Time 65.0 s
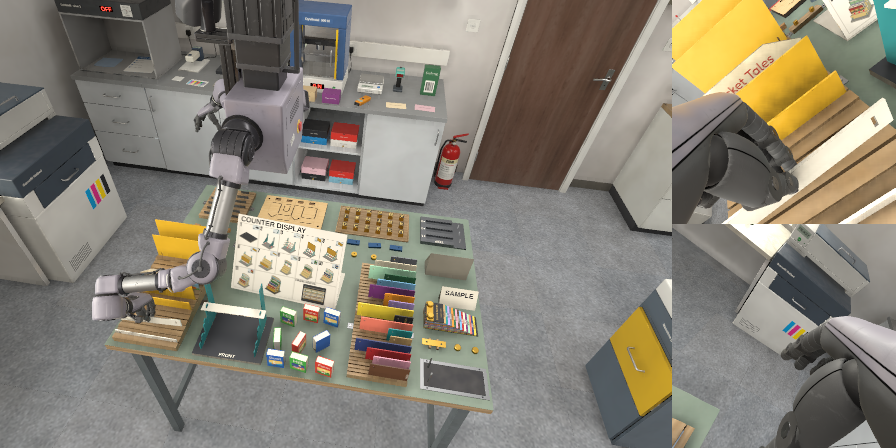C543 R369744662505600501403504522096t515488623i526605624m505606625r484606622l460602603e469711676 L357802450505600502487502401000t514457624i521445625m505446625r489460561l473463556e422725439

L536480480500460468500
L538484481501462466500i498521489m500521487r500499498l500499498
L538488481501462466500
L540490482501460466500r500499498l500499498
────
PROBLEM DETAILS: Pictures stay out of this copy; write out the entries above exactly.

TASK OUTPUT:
Time 65.0 s
C543 R369744662505600501403504522096t515488623i526605624m505606625r484606622l460602603e469711676 L357802450505600502487502401000t514457624i521445625m505446625r489460561l473463556e422725439

L536480480500460468500
L538484481501462466500i498521489m500521487r500499498l500499498
L538488481501462466500
L540490482501460466500r500499498l500499498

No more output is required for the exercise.